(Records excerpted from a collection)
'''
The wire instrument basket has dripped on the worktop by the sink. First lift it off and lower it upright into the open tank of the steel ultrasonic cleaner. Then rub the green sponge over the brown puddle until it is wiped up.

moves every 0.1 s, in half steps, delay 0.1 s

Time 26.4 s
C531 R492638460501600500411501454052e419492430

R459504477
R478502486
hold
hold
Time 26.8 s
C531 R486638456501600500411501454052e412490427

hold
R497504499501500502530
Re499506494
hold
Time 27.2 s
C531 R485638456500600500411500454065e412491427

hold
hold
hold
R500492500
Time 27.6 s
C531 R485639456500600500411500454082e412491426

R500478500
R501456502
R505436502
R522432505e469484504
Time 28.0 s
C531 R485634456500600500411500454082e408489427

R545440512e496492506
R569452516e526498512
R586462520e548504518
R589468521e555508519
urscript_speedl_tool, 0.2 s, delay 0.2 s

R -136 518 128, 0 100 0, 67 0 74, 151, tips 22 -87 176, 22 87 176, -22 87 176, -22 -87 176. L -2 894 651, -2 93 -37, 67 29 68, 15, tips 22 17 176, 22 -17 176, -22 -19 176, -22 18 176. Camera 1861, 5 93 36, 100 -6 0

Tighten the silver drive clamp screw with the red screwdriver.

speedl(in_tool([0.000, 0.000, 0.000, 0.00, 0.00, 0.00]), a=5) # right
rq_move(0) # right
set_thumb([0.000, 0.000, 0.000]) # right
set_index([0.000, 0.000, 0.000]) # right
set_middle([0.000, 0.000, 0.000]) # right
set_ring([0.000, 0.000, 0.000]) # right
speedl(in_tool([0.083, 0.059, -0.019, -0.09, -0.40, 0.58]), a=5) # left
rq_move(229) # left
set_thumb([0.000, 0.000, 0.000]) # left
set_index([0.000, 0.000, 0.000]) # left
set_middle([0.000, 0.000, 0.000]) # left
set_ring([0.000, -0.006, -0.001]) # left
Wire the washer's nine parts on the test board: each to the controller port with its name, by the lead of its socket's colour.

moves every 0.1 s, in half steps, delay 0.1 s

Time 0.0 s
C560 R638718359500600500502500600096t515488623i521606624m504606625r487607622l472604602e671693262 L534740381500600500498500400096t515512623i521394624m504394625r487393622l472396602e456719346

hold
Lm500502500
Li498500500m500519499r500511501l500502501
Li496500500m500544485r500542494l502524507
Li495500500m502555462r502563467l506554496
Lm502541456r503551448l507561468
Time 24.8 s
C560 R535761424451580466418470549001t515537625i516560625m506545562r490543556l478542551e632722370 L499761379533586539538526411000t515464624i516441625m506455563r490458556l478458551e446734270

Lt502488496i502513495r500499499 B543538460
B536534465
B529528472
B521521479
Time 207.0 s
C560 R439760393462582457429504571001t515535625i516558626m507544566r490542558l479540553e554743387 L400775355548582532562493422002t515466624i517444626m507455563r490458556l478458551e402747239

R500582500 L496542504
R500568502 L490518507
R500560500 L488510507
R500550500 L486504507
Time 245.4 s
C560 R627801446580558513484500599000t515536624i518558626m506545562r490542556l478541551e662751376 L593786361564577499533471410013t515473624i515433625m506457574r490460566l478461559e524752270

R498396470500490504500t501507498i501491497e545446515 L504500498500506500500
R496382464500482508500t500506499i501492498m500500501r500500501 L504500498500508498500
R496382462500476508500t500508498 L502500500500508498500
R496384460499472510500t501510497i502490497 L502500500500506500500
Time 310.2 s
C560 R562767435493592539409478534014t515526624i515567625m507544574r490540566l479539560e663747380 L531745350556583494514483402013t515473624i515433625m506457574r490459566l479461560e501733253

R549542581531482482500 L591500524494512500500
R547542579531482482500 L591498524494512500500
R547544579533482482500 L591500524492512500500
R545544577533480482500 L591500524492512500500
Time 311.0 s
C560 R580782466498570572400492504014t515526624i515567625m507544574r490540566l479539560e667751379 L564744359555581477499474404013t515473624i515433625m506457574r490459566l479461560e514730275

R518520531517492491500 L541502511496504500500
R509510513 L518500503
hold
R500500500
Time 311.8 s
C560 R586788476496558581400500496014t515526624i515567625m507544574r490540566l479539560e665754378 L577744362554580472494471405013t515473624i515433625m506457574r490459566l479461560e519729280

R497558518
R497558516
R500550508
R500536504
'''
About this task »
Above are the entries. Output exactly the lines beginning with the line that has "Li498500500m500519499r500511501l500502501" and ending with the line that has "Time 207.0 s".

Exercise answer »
Li498500500m500519499r500511501l500502501
Li496500500m500544485r500542494l502524507
Li495500500m502555462r502563467l506554496
Lm502541456r503551448l507561468
Time 24.8 s
C560 R535761424451580466418470549001t515537625i516560625m506545562r490543556l478542551e632722370 L499761379533586539538526411000t515464624i516441625m506455563r490458556l478458551e446734270

Lt502488496i502513495r500499499 B543538460
B536534465
B529528472
B521521479
Time 207.0 s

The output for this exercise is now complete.